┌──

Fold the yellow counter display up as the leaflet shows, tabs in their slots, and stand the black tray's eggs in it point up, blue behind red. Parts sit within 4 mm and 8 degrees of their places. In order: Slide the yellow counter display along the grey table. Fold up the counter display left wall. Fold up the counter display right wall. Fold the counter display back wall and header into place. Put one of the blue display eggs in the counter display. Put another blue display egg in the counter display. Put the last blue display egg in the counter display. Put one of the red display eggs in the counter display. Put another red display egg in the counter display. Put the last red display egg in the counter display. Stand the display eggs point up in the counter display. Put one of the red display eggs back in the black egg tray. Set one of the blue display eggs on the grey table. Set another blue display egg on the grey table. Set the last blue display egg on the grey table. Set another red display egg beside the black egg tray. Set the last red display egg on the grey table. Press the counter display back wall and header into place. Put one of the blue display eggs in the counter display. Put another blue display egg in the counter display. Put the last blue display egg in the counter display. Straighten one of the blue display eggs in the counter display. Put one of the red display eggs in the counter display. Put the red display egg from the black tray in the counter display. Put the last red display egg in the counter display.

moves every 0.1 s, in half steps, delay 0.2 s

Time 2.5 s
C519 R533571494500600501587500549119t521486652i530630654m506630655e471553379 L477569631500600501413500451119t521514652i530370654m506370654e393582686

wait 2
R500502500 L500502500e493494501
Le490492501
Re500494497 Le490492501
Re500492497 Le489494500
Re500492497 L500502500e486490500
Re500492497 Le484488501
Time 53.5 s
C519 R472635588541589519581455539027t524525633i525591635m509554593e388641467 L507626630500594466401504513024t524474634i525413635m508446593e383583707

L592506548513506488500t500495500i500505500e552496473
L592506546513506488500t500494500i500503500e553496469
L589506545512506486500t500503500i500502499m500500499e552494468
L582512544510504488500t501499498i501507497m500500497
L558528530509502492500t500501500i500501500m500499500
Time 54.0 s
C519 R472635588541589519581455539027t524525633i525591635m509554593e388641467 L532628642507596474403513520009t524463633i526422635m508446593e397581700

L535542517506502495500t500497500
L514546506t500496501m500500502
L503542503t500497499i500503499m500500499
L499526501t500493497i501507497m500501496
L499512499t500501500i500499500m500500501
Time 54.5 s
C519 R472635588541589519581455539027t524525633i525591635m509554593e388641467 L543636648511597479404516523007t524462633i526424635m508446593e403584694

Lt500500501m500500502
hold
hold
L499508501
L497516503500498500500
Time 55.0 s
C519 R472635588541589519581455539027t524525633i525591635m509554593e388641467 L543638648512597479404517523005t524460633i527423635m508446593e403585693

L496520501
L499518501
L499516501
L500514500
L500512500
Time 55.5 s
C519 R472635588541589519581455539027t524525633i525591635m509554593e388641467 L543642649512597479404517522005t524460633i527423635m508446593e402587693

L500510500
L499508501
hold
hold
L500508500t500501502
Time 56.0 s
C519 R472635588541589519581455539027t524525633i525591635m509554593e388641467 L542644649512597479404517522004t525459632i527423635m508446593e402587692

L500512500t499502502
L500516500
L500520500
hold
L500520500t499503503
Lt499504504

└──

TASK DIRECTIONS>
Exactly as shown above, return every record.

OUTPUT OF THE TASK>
Fold the yellow counter display up as the leaflet shows, tabs in their slots, and stand the black tray's eggs in it point up, blue behind red. Parts sit within 4 mm and 8 degrees of their places. In order: Slide the yellow counter display along the grey table. Fold up the counter display left wall. Fold up the counter display right wall. Fold the counter display back wall and header into place. Put one of the blue display eggs in the counter display. Put another blue display egg in the counter display. Put the last blue display egg in the counter display. Put one of the red display eggs in the counter display. Put another red display egg in the counter display. Put the last red display egg in the counter display. Stand the display eggs point up in the counter display. Put one of the red display eggs back in the black egg tray. Set one of the blue display eggs on the grey table. Set another blue display egg on the grey table. Set the last blue display egg on the grey table. Set another red display egg beside the black egg tray. Set the last red display egg on the grey table. Press the counter display back wall and header into place. Put one of the blue display eggs in the counter display. Put another blue display egg in the counter display. Put the last blue display egg in the counter display. Straighten one of the blue display eggs in the counter display. Put one of the red display eggs in the counter display. Put the red display egg from the black tray in the counter display. Put the last red display egg in the counter display.

moves every 0.1 s, in half steps, delay 0.2 s

Time 2.5 s
C519 R533571494500600501587500549119t521486652i530630654m506630655e471553379 L477569631500600501413500451119t521514652i530370654m506370654e393582686

wait 2
R500502500 L500502500e493494501
Le490492501
Re500494497 Le490492501
Re500492497 Le489494500
Re500492497 L500502500e486490500
Re500492497 Le484488501
Time 53.5 s
C519 R472635588541589519581455539027t524525633i525591635m509554593e388641467 L507626630500594466401504513024t524474634i525413635m508446593e383583707

L592506548513506488500t500495500i500505500e552496473
L592506546513506488500t500494500i500503500e553496469
L589506545512506486500t500503500i500502499m500500499e552494468
L582512544510504488500t501499498i501507497m500500497
L558528530509502492500t500501500i500501500m500499500
Time 54.0 s
C519 R472635588541589519581455539027t524525633i525591635m509554593e388641467 L532628642507596474403513520009t524463633i526422635m508446593e397581700

L535542517506502495500t500497500
L514546506t500496501m500500502
L503542503t500497499i500503499m500500499
L499526501t500493497i501507497m500501496
L499512499t500501500i500499500m500500501
Time 54.5 s
C519 R472635588541589519581455539027t524525633i525591635m509554593e388641467 L543636648511597479404516523007t524462633i526424635m508446593e403584694

Lt500500501m500500502
hold
hold
L499508501
L497516503500498500500
Time 55.0 s
C519 R472635588541589519581455539027t524525633i525591635m509554593e388641467 L543638648512597479404517523005t524460633i527423635m508446593e403585693

L496520501
L499518501
L499516501
L500514500
L500512500
Time 55.5 s
C519 R472635588541589519581455539027t524525633i525591635m509554593e388641467 L543642649512597479404517522005t524460633i527423635m508446593e402587693

L500510500
L499508501
hold
hold
L500508500t500501502
Time 56.0 s
C519 R472635588541589519581455539027t524525633i525591635m509554593e388641467 L542644649512597479404517522004t525459632i527423635m508446593e402587692

L500512500t499502502
L500516500
L500520500
hold
L500520500t499503503
Lt499504504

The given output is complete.